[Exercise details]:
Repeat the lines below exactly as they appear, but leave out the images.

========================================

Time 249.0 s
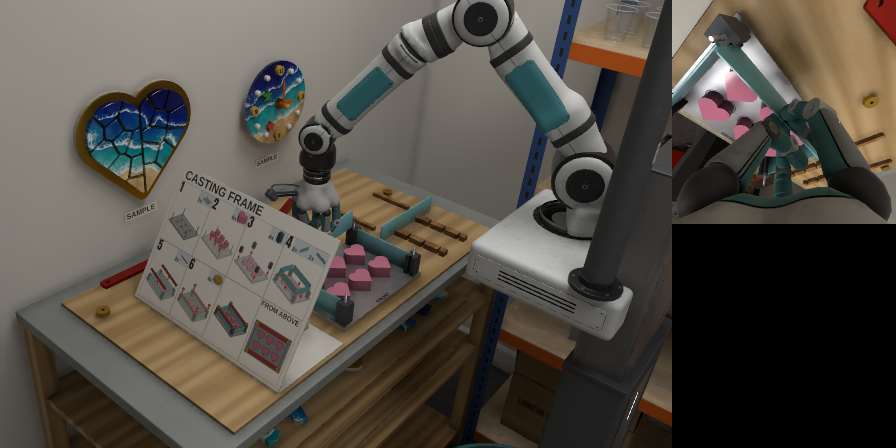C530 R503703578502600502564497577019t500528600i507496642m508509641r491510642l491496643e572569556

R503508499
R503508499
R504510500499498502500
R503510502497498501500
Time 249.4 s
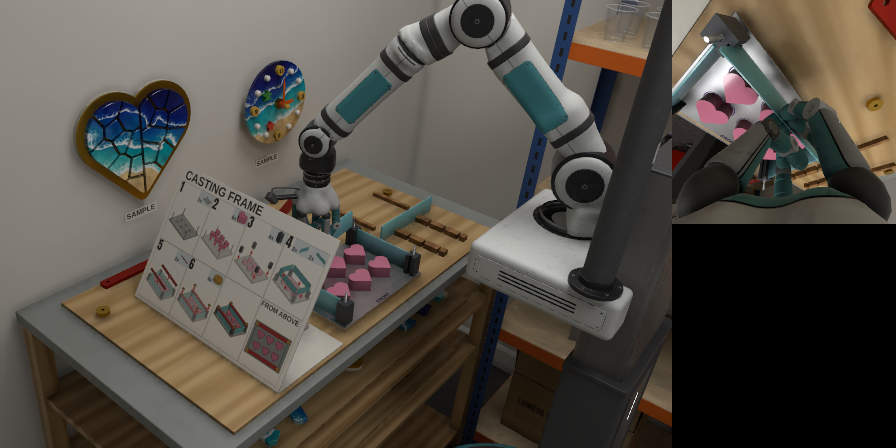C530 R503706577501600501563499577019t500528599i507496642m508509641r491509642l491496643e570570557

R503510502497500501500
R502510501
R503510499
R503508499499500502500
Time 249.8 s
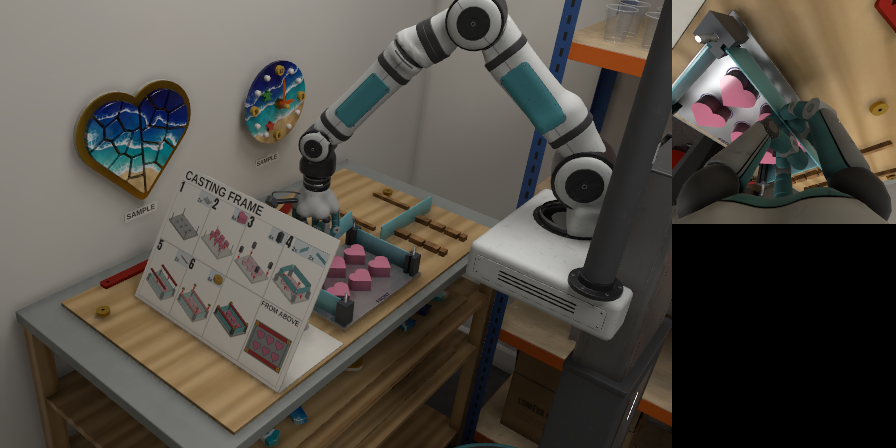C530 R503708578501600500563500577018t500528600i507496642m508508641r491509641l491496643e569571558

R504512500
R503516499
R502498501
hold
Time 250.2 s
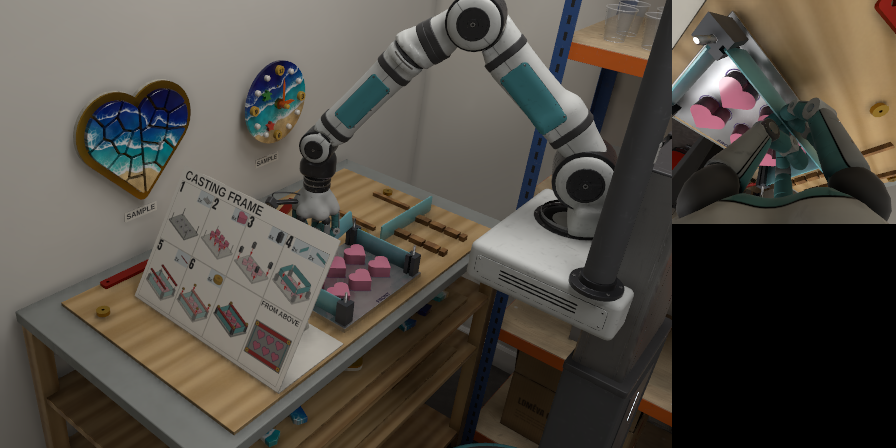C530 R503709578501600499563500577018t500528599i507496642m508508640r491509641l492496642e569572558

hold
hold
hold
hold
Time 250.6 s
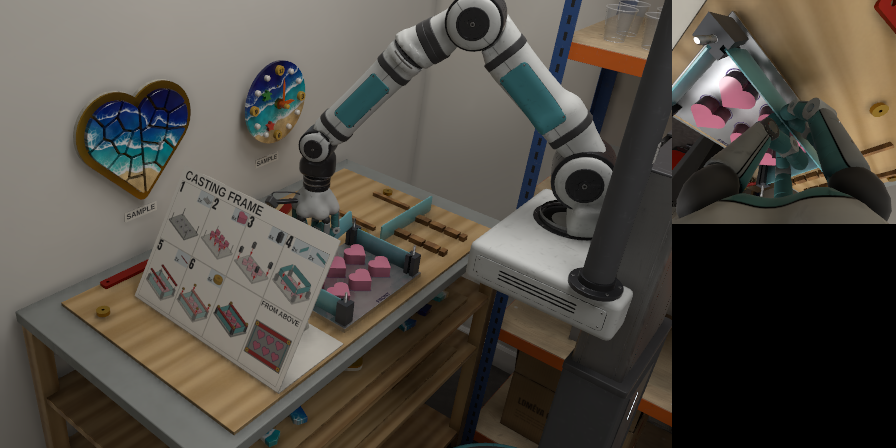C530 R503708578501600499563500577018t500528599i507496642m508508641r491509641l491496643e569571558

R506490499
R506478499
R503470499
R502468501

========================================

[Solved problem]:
Time 249.0 s
C530 R503703578502600502564497577019t500528600i507496642m508509641r491510642l491496643e572569556

R503508499
R503508499
R504510500499498502500
R503510502497498501500
Time 249.4 s
C530 R503706577501600501563499577019t500528599i507496642m508509641r491509642l491496643e570570557

R503510502497500501500
R502510501
R503510499
R503508499499500502500
Time 249.8 s
C530 R503708578501600500563500577018t500528600i507496642m508508641r491509641l491496643e569571558

R504512500
R503516499
R502498501
hold
Time 250.2 s
C530 R503709578501600499563500577018t500528599i507496642m508508640r491509641l492496642e569572558

hold
hold
hold
hold
Time 250.6 s
C530 R503708578501600499563500577018t500528599i507496642m508508641r491509641l491496643e569571558

R506490499
R506478499
R503470499
R502468501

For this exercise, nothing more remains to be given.